Die zwei Kfz-Mechaniker machten und machen ihre Arbeit wie in den Jahr zuvor - nun allerdings auf eigene Rechnung. "Das funktioniert weitestgehend so, wie wir uns das vorgestellt haben", sagt Falk Zagrodnik. "Allerdings haben wir jetzt viel längere Arbeitszeiten", ergänzt Thomas Hildebrand, der vor Juni vergangenen Jahres "eigentlich nicht" über eine eigene wirtschaftliche Existenz nachgedacht hatte. Falk Zagrodnik hingegen meint: "Ich hatte es schon mal in Erwägung gezogen."
Die Jungunternehmer hoben die Konzentration auf Ford auf, reparieren "alles, was auf den Hof rollt" und nennen als Schwerpunkte ihrer Arbeit Karosseriemechanik, Elektrik, Glas sowie den An- und Verkauf von Neu- und Gebrauchtfahrzeugen. Die Neuwagen kommen nach wie vor von Ford.
Hildebrand & Zagrodnik GbR
Dresdner Straße 62



Leif Edner und Jens MünzerSeit 1997 arbeitet Leif Edner im "Speed - Jeans & Jackets" in der Strohsack-Passage. Seit Anfang dieses Jahres gehört ihm der Laden. Er und Jens Münzer haben ein funktionierendes Geschäft mit fünf Mitarbeitern übernommen. Gerade einmal sechs Monate vergingen von der Planung bis zur Übernahme. Das passt zum Namen, Speed: "Es geht um Party und um Geschwindigkeit. Party, um zu sehen, was angesagt ist in Sachen Mode. Und Geschwindigkeit, um das schnell umzusetzen. Das wurde zelebriert und wird weiter zelebriert werden."
Edner war 14 Jahre im Unternehmen der vorherigen Inhaber tätig gewesen und im Speed von Beginn an als Geschäftsführer. Der Laden ist sein "Kind". Angefangen hat das auf 120 Quadratmetern, sich im Laufe der Zeit immer weiter vergrößert und heute knapp 700 Quadratmeter Verkaufsfläche. Verkauft wird Bekleidung, "von der Street Wear bis hin zum High-Fashion-Label". Marken wie Yakuza, De Puta Madre, Diesel Silk, Rare und Singly sind präsent.

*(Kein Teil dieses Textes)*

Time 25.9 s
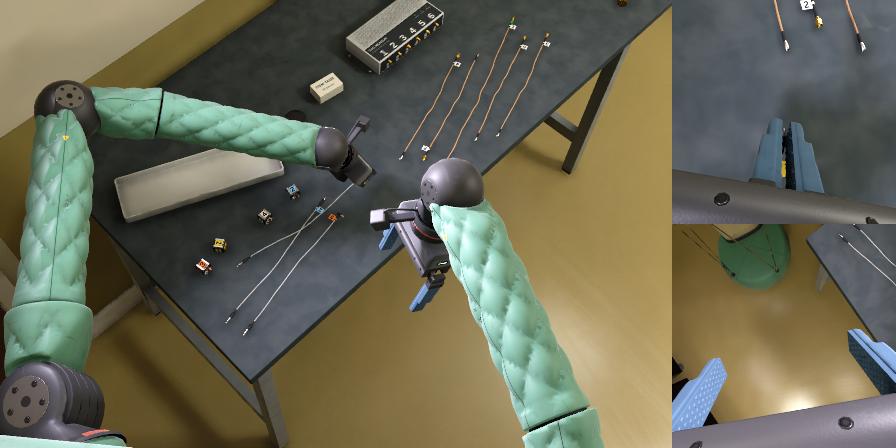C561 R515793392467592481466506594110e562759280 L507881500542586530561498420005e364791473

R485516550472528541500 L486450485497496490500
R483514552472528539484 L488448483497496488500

Die einstigen Besitzer wiederum verlegten sich mehr und mehr auf Mono-Label-Stores, das heißt, auf Ladenlokale, in denen ausschließlich Kleidungsstücke einer Marke angeboten werden. Speed hat ein anderes Konzept. Und so fragten die Inhaber ("Sie sind Chefs und Freunde!") Leif Edner, ob er den Laden übernehmen wolle. Die Antwort lautete: Ja, aber nur mit Jens Münzer. Der war und ist Handelsvertreter eines Young-Fashion-Labels und erledigt im Speed "alles Betriebswirtschaftliche und Verwaltungstechnische". Leif Edner trägt, wie als angestellter Geschäftsführer auch schon, die Verantwortung für "alles, was mit der Mode und dem Laden zu tun hat". Er wollte schon lange selbstständig sein und trat, als er die Chance für die eigene Existenz sah, an die Sparkasse und das ugb heran. Namentlich mit Existenzgründungsberater Jörg Weyh ist Edner sehr zufrieden.
Leif Edner und Jens Münzer haben eine GmbH gegründet und bereits weitere Visionen und Träume in petto. Ihr Hauptaugenmerk wollen beide in Zukunft noch mehr auf Exklusivität legen, auf "Sachen, die nicht in jedem Laden zu haben sind".